Open Oufattole opened 4 months ago

Oufattole commented 4 months ago
mmcdermott commented 4 months ago

Things to consider

  1. Flattening sequences results in blowing up the sequence length too much (may be an unavoidable challenge, and likely the least bad option). This also risks making the pre-training task more local, as discussed below.
  2. Predicting multiple aspects of an event (e.g., timestamp and code, multiple codes, code and value) at one time introduces probabilistic conditional independence assumptions that are not realistic.
  3. Whatever logic is used, key-value caching must be supported and must be tested and validated.
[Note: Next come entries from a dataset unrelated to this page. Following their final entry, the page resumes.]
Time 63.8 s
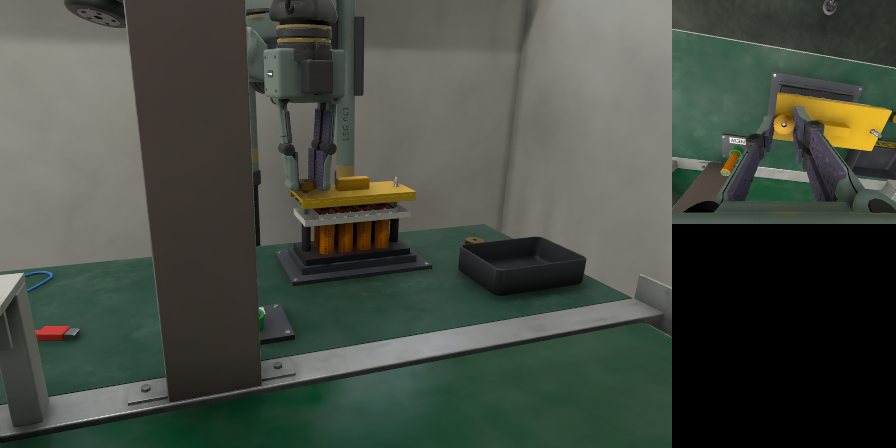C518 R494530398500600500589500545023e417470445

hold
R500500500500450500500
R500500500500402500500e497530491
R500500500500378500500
This is very challenging to get right, especially if solutions involve nesting aspects of events or repeated processing of the same sequence with differing inputs to reflect updated views of the data (this should almost certainly be avoided).
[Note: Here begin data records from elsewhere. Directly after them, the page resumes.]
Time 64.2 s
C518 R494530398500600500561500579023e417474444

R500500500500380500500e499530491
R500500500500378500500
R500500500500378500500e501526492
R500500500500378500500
  4. Certain forms of training or generation may prohibit certain abilities to interrogate the model or generate conditional futures in specific ways:
    • If you always order codes within a patient ID and timestamp in any consistent manner, then you won't be able to arbitrarily introduce codes during generation to see what the model thinks would happen if that code were observed. Adding orders like this also introduces semi-artificial probabilistic relationships the model needs to learn which may be detrimental (e.g., if just by chance the model generates a code late in the ordering, it will no longer generate codes earlier in the ordering; or if the model by chance generates an out of order code sequence, all subsequent events will be very confused).
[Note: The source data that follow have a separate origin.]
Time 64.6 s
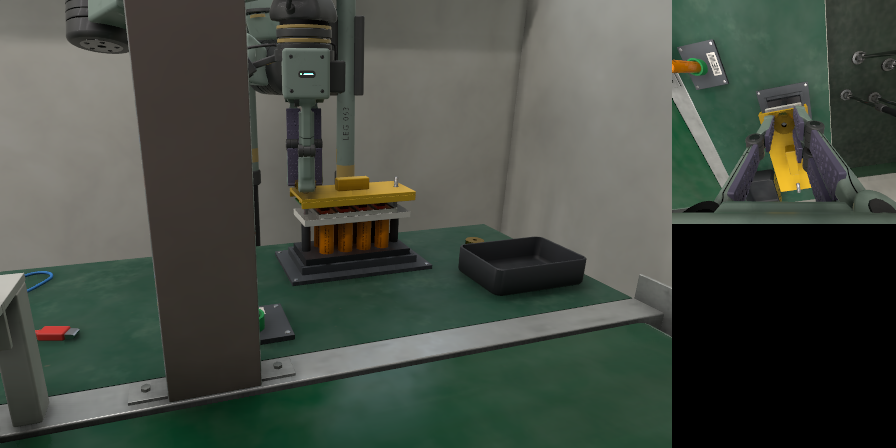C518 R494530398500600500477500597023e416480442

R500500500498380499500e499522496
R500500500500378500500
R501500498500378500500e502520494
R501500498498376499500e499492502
    • If you simultaneously predict a boolean of whether a numerical value will be observed for a given code that has been observed or generated and the value that would be seen conditional on that boolean being true, then you may not be able to reliably toggle on a value to be observed during generation if the model does not think one is likely. E.g., if your sequence looks like "[TS @ 11:13pm] [CODE: HR] [VAL: 88] [CODE: DX] [CODE: BP/SYS] [VAL:120] ..." and you structure your model so that the output head at each position in the sequence predicts jointly over the following things: 1. probabilities that sum to one that the next token is either (a) a TS token, (b) a CODE: * token (for all codes), or (c) a VAL token, 2. The numerical value for TS that would be observed conditional on the next token being a TS token, 3. The numerical value for VAL that would be observed conditional on the next token being a VAL token, then you can reliably train your model with teacher forcing and generate data by simply sampling from the right code and only using the predicted TS or VAL # distributions if you sample a TS or VAL code, respectively (this is true b/c the TS or VAL #s are always conditional on observing those codes, so your model is never being trained to predict conditional on not observing those codes). But, in this setting, you can't dynamically decide during generation that, even though the model's predictions give the probability that the next token is a TS is low that there should be a generated timestamp and rely on the predicted # to give what that TS would be conditional on it being observed -- this is because if the predicted probability of the TS being low is sufficiently low (e.g., 0), then the model may have already stored that information in earlier layers for this output prediction and that may affect the predicted TS (or val) # in the output layer without consequence by the loss b/c you'd never observe a real # in that setting to compare against. If, instead, you structure your sequence like "[TS] [TS = 11:13pm] [CODE: HR] [VAL] [VAL = 88] [CODE: DX] [CODE: BP/SYS] [VAL] [VAL = 120] ..." then the prediction of the likelihood of the [VAL] token itself is less entangled with the predicted numerical value so there may be a greater ability of the model to express conditional predictions of values or timestamps even when timestamps or values are unlikely.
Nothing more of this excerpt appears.